FATAL: Atom .R<NHIE 4>.A<HD1 20> does not have a type.
Failed to generate parameters
Parameter file was not saved.
Quit
The way to solve this error is to delete the HD1
hydrogen of the very first
residue, HIE 4, so that it can be rebuilt.
This is an error that can sometimes occur with first and last protein residues.
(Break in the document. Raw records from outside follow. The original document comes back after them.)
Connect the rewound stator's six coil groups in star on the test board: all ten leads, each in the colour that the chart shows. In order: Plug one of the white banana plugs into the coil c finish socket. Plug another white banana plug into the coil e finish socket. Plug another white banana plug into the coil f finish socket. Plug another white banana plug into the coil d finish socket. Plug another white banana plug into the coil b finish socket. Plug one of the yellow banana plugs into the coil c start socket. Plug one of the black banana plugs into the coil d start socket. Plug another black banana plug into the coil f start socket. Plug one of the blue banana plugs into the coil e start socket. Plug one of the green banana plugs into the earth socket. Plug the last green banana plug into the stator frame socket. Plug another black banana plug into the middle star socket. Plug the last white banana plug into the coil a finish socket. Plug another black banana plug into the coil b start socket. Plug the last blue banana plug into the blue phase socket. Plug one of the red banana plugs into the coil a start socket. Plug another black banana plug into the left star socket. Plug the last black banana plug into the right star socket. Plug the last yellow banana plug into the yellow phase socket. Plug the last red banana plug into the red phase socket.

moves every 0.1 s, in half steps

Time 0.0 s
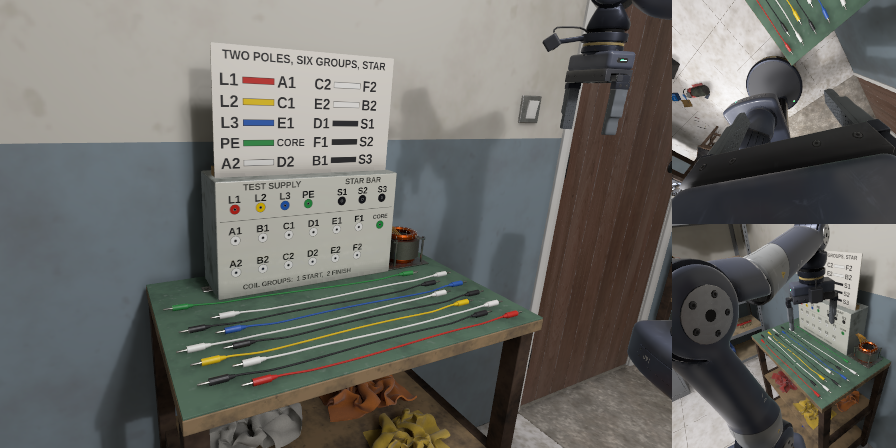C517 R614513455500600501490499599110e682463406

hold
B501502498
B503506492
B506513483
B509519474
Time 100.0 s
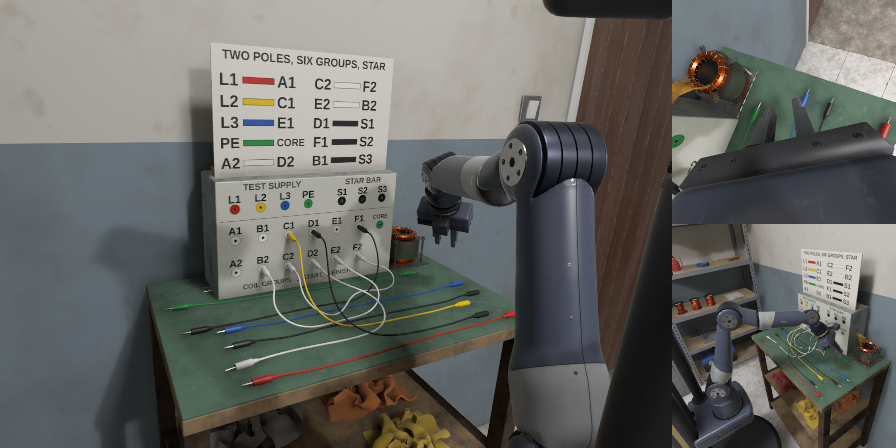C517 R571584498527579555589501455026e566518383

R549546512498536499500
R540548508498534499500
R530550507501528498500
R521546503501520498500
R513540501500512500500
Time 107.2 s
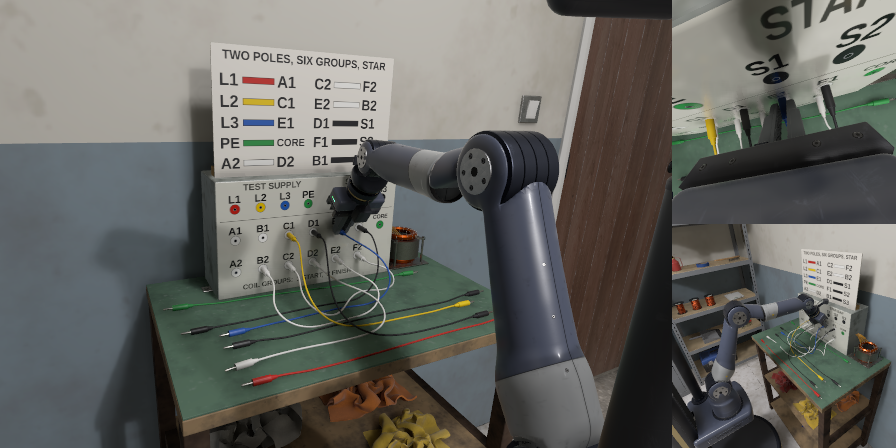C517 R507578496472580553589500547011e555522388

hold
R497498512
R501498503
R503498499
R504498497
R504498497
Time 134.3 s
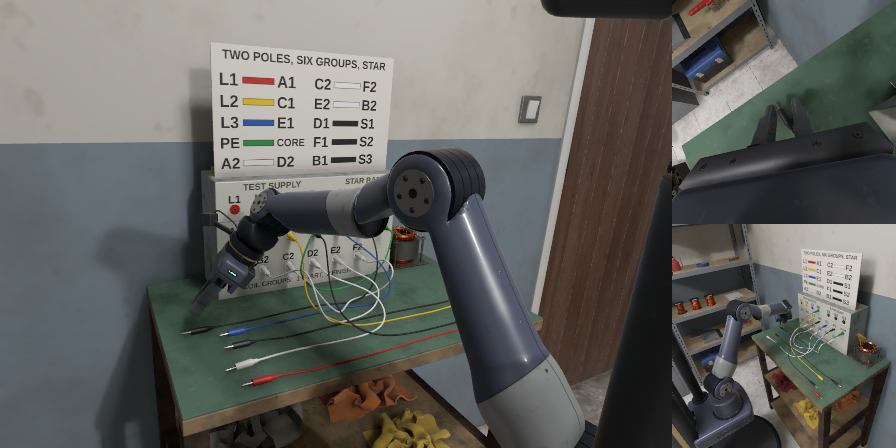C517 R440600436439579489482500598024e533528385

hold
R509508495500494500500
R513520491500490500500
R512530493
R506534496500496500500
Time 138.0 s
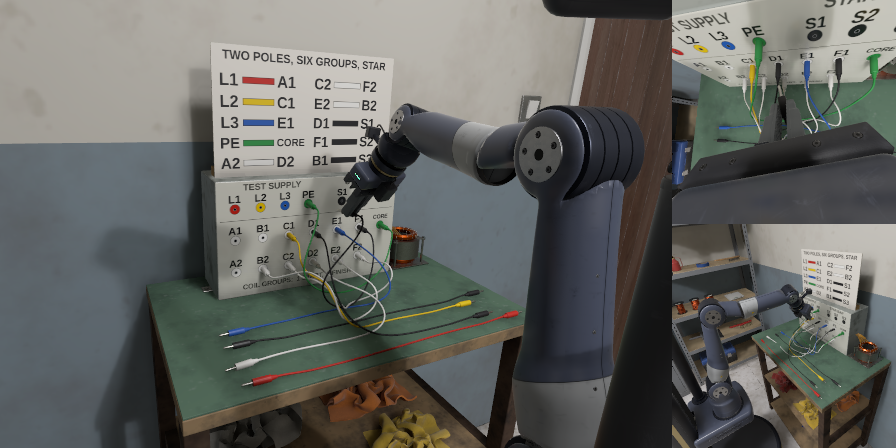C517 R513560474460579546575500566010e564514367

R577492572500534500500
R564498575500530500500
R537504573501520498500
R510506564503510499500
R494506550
Testimonial from a Grad Student: Read the Error Messages
97.9% of my problems would be solved if I just read the error messages. Often, they tell you exactly what you need to do to fix it. If they don’t, I strongly recommend Google. Google is your best friend. Well, maybe not your best friend. I don’t even know you. I guess what I’m saying is that you’re probably not the first person to have an error of a specific type, which is why someone programmed an error message. Between the message, the internet, and the source code, there’s a lot of “clues” out there as to what’s going wrong.
Key Points
PROPKA is one way to calculate protonation states.
MolProbity can be used to check a structure for clashes, and make relevant ring flips.
Non-standard residues must have relevant hydrogens before parametrization.
For the final structure, LEAP will add hydrogens (and other missing sidechain atoms) based on residue definitions.